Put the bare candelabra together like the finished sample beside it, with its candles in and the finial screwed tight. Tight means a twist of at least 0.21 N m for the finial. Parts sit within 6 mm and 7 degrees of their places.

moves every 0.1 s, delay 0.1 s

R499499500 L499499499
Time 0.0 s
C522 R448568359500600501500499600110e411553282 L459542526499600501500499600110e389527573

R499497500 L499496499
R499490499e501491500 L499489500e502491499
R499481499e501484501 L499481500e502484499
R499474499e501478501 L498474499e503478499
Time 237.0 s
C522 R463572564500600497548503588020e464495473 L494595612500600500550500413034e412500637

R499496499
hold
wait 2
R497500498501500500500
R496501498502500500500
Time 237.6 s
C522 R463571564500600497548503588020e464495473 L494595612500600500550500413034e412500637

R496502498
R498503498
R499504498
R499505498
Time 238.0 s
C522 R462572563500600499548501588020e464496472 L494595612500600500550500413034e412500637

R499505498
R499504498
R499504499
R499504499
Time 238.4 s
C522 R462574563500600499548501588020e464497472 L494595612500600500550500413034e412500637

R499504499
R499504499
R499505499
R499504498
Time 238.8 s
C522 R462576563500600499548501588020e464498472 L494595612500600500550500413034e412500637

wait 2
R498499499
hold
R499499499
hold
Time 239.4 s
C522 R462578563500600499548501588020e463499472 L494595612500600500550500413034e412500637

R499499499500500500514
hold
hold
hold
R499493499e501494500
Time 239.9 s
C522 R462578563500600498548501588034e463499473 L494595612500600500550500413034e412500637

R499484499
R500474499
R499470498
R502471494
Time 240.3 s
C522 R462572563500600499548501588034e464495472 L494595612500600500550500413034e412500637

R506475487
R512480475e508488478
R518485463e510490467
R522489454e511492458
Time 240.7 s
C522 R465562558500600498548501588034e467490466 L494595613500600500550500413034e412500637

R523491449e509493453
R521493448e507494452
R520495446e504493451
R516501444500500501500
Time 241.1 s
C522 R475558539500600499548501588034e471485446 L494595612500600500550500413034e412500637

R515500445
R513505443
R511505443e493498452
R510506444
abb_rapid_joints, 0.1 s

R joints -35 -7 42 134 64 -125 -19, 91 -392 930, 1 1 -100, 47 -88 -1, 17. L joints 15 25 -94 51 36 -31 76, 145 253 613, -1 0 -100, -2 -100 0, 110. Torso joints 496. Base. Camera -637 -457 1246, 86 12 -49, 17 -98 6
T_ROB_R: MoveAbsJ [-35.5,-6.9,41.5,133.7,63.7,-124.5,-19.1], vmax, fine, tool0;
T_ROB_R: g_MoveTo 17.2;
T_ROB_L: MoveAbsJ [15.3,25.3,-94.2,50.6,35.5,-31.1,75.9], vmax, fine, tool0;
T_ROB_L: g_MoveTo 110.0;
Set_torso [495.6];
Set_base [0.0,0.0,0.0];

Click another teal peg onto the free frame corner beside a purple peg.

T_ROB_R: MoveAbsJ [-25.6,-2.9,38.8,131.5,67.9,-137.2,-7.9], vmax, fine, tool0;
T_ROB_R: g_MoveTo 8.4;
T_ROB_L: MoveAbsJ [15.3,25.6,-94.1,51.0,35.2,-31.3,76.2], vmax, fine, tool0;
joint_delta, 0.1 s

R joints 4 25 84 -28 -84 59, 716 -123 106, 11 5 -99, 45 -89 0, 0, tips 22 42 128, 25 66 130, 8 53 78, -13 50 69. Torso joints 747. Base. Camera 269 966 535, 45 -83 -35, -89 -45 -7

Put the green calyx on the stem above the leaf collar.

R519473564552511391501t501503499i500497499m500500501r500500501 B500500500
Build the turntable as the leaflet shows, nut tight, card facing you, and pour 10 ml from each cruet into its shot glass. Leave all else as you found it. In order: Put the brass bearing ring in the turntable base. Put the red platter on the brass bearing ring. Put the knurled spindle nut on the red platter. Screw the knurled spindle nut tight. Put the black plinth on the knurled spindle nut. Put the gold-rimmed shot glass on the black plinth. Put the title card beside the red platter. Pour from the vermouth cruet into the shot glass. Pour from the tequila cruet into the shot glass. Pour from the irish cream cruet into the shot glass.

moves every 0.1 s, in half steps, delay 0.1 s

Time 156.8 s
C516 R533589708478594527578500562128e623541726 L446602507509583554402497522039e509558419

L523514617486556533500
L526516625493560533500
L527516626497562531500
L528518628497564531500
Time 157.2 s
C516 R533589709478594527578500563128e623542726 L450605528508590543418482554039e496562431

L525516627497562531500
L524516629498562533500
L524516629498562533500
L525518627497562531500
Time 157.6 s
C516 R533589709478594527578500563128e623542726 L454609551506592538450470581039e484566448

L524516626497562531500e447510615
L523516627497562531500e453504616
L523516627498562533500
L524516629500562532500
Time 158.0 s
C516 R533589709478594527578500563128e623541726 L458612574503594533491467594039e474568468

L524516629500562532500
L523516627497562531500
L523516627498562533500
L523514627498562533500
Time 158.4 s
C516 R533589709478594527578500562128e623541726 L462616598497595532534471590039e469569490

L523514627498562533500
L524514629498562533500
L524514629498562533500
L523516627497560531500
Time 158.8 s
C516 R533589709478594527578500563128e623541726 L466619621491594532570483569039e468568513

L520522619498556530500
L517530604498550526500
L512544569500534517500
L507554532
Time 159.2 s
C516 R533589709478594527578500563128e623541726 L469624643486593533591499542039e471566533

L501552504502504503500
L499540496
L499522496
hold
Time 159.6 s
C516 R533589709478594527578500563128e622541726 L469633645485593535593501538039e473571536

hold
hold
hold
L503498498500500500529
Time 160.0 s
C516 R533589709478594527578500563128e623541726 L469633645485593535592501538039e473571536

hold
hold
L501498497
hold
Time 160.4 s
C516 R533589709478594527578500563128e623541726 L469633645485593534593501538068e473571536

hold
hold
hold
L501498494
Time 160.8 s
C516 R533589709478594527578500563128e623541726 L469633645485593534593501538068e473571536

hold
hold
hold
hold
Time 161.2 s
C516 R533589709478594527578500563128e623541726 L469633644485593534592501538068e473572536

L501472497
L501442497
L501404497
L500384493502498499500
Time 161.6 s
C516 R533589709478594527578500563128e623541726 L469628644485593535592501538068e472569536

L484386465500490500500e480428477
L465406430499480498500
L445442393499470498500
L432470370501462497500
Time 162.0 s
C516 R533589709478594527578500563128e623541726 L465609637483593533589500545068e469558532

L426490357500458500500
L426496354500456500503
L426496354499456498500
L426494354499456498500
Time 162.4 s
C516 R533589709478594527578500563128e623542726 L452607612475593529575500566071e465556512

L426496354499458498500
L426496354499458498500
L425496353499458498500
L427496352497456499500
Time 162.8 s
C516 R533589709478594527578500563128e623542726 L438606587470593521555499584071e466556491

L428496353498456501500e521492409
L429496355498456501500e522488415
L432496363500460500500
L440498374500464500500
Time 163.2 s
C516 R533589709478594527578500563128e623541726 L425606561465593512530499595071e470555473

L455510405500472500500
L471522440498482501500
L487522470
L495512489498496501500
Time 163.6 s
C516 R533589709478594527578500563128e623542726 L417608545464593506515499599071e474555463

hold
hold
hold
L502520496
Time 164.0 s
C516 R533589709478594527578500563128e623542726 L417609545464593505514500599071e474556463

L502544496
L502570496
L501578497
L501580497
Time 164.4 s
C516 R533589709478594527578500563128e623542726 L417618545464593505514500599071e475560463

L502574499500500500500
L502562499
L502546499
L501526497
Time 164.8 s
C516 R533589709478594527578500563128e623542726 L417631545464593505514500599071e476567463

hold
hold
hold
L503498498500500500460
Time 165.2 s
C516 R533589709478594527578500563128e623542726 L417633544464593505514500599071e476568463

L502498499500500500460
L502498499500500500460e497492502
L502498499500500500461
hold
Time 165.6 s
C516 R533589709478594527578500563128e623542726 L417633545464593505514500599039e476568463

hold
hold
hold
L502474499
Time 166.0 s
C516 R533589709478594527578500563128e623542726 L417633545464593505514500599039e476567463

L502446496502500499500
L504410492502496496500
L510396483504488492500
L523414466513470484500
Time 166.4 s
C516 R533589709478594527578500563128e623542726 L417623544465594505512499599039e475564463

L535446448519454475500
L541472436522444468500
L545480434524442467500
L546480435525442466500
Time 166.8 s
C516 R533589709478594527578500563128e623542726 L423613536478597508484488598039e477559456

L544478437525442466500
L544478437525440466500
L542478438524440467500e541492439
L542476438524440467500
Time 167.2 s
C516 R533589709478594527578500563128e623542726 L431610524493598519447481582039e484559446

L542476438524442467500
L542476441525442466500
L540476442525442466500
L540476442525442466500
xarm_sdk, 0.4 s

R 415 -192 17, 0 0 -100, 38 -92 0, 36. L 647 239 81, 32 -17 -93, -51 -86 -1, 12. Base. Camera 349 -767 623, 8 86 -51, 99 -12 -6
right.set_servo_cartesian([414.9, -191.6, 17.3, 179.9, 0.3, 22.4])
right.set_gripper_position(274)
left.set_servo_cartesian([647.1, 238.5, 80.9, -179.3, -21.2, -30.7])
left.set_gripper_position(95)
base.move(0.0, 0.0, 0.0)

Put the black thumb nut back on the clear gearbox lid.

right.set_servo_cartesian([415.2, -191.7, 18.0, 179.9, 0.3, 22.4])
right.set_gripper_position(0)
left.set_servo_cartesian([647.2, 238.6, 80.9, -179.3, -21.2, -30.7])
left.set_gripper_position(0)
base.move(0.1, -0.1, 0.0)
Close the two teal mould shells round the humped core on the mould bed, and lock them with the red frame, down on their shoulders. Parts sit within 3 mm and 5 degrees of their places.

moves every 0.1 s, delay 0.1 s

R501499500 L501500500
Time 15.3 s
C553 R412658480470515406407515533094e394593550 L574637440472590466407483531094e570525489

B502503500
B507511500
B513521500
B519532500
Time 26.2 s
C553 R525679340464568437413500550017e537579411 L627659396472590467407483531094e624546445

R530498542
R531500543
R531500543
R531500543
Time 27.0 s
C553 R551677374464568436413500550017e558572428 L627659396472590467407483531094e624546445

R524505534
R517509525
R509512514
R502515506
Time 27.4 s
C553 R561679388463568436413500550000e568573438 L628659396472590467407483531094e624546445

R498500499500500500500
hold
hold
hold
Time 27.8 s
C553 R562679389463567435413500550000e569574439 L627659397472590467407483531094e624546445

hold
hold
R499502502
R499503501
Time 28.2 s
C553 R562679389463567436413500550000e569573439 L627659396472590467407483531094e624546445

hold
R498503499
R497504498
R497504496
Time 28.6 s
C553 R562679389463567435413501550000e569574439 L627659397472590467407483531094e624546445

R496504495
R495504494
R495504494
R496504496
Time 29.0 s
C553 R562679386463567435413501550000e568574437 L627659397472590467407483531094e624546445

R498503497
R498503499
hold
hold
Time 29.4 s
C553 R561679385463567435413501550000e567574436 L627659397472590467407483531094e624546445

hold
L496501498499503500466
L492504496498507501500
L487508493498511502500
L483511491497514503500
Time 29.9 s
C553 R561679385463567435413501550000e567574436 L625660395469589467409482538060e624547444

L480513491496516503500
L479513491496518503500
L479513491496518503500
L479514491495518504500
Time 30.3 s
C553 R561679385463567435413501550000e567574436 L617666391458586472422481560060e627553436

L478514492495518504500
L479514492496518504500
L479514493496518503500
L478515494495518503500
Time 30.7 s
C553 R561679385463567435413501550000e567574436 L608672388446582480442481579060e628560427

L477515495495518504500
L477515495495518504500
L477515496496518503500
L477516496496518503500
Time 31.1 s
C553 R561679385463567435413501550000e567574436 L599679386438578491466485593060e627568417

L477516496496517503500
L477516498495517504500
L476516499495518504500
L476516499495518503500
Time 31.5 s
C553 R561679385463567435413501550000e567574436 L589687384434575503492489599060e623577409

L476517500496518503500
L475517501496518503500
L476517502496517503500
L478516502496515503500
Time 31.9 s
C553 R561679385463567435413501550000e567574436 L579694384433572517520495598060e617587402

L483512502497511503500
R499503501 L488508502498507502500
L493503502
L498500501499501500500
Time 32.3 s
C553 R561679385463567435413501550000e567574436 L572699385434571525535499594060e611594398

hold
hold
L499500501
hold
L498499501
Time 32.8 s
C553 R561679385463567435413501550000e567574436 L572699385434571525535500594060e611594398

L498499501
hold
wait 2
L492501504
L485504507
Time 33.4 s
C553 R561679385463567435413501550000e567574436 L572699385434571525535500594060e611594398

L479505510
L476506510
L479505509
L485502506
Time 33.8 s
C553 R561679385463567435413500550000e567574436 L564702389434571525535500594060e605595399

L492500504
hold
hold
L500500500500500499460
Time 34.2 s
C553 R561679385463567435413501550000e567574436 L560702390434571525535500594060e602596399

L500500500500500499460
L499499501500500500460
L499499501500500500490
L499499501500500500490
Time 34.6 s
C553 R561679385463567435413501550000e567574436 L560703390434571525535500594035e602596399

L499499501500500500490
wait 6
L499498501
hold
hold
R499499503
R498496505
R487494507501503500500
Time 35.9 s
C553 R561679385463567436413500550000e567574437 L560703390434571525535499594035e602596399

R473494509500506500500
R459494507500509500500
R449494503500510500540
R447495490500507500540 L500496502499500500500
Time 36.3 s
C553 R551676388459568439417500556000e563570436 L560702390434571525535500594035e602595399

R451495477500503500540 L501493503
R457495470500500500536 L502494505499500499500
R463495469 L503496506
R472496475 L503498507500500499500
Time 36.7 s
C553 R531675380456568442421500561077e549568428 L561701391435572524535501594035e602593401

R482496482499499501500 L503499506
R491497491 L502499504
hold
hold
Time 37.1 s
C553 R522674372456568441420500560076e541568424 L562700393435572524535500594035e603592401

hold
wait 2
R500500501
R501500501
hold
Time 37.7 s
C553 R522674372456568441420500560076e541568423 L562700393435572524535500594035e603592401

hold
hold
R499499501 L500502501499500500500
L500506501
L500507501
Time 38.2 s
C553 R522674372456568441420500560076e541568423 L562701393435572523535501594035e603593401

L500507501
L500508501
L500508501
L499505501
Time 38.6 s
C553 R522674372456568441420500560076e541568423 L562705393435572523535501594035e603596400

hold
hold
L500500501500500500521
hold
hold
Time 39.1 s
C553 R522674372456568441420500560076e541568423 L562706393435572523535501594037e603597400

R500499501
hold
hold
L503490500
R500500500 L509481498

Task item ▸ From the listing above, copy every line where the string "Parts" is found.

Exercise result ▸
Put the bare candelabra together like the finished sample beside it, with its candles in and the finial screwed tight. Tight means a twist of at least 0.21 N m for the finial. Parts sit within 6 mm and 7 degrees of their places.
Close the two teal mould shells round the humped core on the mould bed, and lock them with the red frame, down on their shoulders. Parts sit within 3 mm and 5 degrees of their places.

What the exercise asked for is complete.